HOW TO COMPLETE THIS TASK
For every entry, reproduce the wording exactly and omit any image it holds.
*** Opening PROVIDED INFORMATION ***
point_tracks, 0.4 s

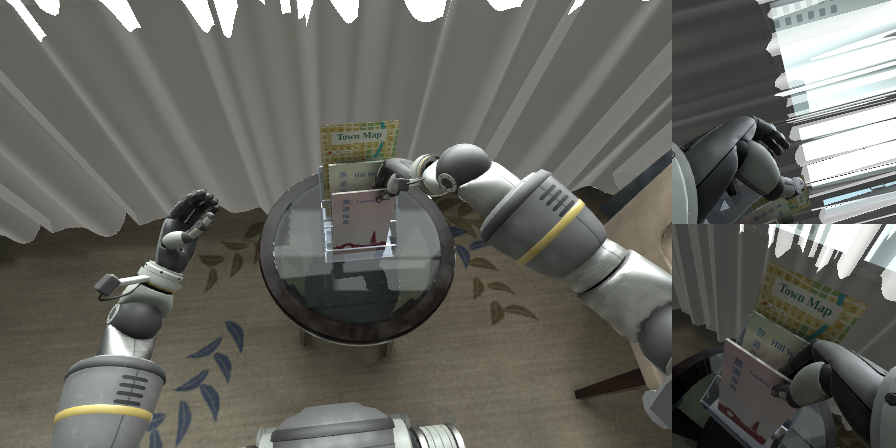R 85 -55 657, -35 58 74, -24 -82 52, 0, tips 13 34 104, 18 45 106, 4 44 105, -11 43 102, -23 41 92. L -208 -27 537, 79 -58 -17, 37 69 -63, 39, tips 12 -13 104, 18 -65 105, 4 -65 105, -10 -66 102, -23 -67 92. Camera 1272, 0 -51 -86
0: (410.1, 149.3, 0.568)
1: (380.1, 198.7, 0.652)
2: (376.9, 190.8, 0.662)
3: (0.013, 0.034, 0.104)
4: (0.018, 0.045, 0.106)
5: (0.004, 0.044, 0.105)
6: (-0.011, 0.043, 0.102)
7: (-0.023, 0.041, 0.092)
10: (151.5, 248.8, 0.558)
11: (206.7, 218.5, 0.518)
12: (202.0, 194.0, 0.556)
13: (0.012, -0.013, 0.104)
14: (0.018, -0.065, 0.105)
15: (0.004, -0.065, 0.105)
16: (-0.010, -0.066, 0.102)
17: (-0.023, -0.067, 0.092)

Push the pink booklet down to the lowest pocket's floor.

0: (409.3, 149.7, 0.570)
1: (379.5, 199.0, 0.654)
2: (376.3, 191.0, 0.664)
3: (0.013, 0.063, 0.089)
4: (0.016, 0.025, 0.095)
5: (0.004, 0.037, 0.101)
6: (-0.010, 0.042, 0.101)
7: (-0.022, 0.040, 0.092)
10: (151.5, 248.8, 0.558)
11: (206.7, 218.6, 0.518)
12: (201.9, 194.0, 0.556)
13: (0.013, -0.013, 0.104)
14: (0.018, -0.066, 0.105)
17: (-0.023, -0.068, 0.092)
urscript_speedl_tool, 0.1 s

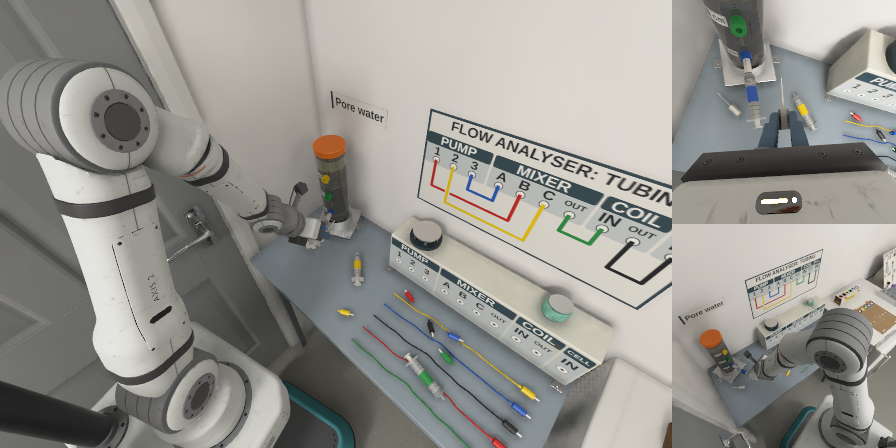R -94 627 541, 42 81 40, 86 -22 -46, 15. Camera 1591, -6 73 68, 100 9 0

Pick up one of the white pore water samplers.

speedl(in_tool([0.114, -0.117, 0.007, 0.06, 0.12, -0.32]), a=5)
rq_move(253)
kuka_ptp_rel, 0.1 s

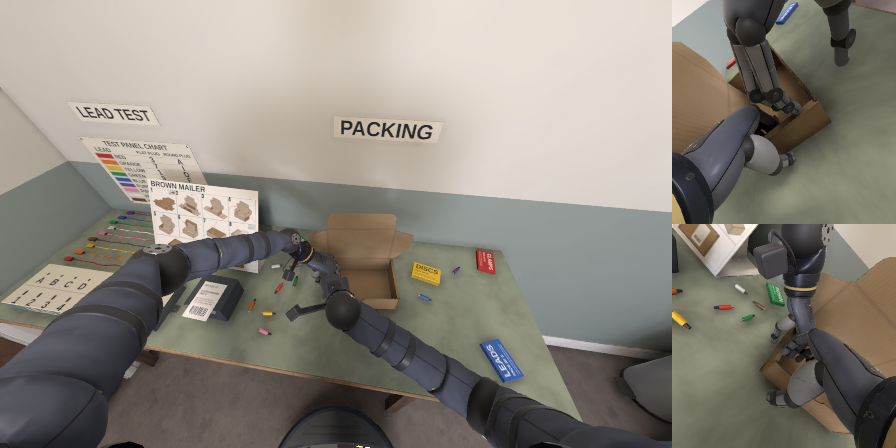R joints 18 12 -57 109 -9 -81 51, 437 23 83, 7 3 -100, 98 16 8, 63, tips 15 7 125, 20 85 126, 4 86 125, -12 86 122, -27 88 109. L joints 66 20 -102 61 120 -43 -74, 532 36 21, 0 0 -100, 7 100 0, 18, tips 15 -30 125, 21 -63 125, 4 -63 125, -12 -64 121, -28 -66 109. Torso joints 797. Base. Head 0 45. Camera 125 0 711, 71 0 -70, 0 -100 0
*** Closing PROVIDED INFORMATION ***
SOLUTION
point_tracks, 0.4 s

R 85 -55 657, -35 58 74, -24 -82 52, 0, tips 13 34 104, 18 45 106, 4 44 105, -11 43 102, -23 41 92. L -208 -27 537, 79 -58 -17, 37 69 -63, 39, tips 12 -13 104, 18 -65 105, 4 -65 105, -10 -66 102, -23 -67 92. Camera 1272, 0 -51 -86
0: (410.1, 149.3, 0.568)
1: (380.1, 198.7, 0.652)
2: (376.9, 190.8, 0.662)
3: (0.013, 0.034, 0.104)
4: (0.018, 0.045, 0.106)
5: (0.004, 0.044, 0.105)
6: (-0.011, 0.043, 0.102)
7: (-0.023, 0.041, 0.092)
10: (151.5, 248.8, 0.558)
11: (206.7, 218.5, 0.518)
12: (202.0, 194.0, 0.556)
13: (0.012, -0.013, 0.104)
14: (0.018, -0.065, 0.105)
15: (0.004, -0.065, 0.105)
16: (-0.010, -0.066, 0.102)
17: (-0.023, -0.067, 0.092)

Push the pink booklet down to the lowest pocket's floor.

0: (409.3, 149.7, 0.570)
1: (379.5, 199.0, 0.654)
2: (376.3, 191.0, 0.664)
3: (0.013, 0.063, 0.089)
4: (0.016, 0.025, 0.095)
5: (0.004, 0.037, 0.101)
6: (-0.010, 0.042, 0.101)
7: (-0.022, 0.040, 0.092)
10: (151.5, 248.8, 0.558)
11: (206.7, 218.6, 0.518)
12: (201.9, 194.0, 0.556)
13: (0.013, -0.013, 0.104)
14: (0.018, -0.066, 0.105)
17: (-0.023, -0.068, 0.092)
urscript_speedl_tool, 0.1 s

R -94 627 541, 42 81 40, 86 -22 -46, 15. Camera 1591, -6 73 68, 100 9 0

Pick up one of the white pore water samplers.

speedl(in_tool([0.114, -0.117, 0.007, 0.06, 0.12, -0.32]), a=5)
rq_move(253)
kuka_ptp_rel, 0.1 s

R joints 18 12 -57 109 -9 -81 51, 437 23 83, 7 3 -100, 98 16 8, 63, tips 15 7 125, 20 85 126, 4 86 125, -12 86 122, -27 88 109. L joints 66 20 -102 61 120 -43 -74, 532 36 21, 0 0 -100, 7 100 0, 18, tips 15 -30 125, 21 -63 125, 4 -63 125, -12 -64 121, -28 -66 109. Torso joints 797. Base. Head 0 45. Camera 125 0 711, 71 0 -70, 0 -100 0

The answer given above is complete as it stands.